現場とのコミュニケーションを密にし、適切にPDCAサイクルを回すことの重要性などが説かれている。コロナ対策とその後の地域共生社会へ向けての取り組みにとっても意義深い内容となっており、上記の観点と地方の感覚から2点重要と思われる点を指摘したい。

1つは、このような行政の意識期改革が中央省庁と地方行政の両方でしっかり浸透することの重要性である。提言では「地方自治体をはじめとする政策の現場(実施組織)とのタイムリーで緊密なコミュニケーション」の重要性が強調されているが、地方自治体が実施主体となる政策においても、残念ながら自治体の当事者意識は薄いこともある。多くの場合他の組織へ委託した時点で実施したものとされ、実態の把握やその後のPDCAも行われていないか形だけのことがしばしばみられるのが実情である。とはいえ、中央省庁としては地方自治体を通じて報告を受けるしかなく、地方自治体そのものの中でこの改革が進み、実際の当事者・現場の事情を把握した上で中央省庁と橋渡しできることが必須であろう。

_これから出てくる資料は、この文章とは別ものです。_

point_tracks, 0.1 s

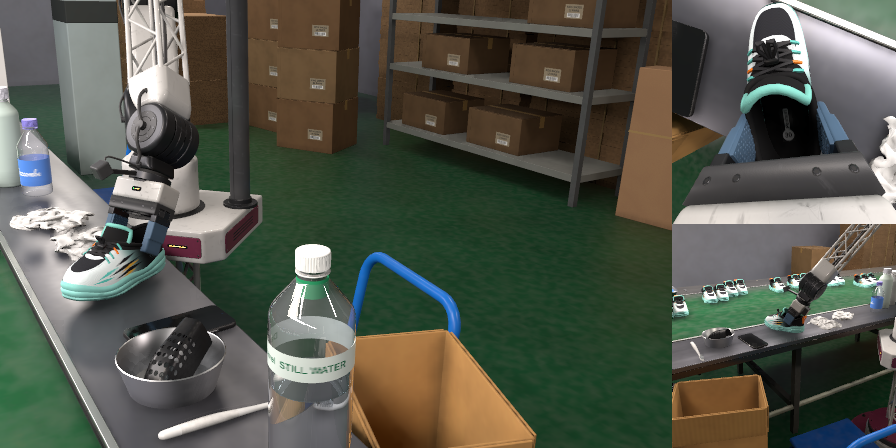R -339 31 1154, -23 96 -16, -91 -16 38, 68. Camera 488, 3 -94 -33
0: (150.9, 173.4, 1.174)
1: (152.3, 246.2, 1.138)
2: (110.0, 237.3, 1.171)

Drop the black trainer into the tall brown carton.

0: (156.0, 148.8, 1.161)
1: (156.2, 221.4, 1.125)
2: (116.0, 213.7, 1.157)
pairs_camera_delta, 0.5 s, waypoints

もう1つは、無謬性にとらわれないタイムリーかつ適切な評価と修正が、コロナ対策のような短期的な政策だけでなく、長期的かつ根本的な政策についても十分に適用されることの必要性である。政策の評価と修正をデータやエビデンスに基づいて迅速に行うことが強調されているが、たとえば50年前に政策の柱とされた「日本型福祉社会」が現在までの止まることのない少子高齢化と社会経済の低迷の根源にあることを裏づけるエビデンスには事欠かないにもかかわらず、いまだに根本的な見直しはなされていない。無謬性神話の否定に聖域はあってはならないと同時に、政争のためでなく政策のために真摯な情報開示と国民全体での議論を行う文化の醸成も重要であると考える。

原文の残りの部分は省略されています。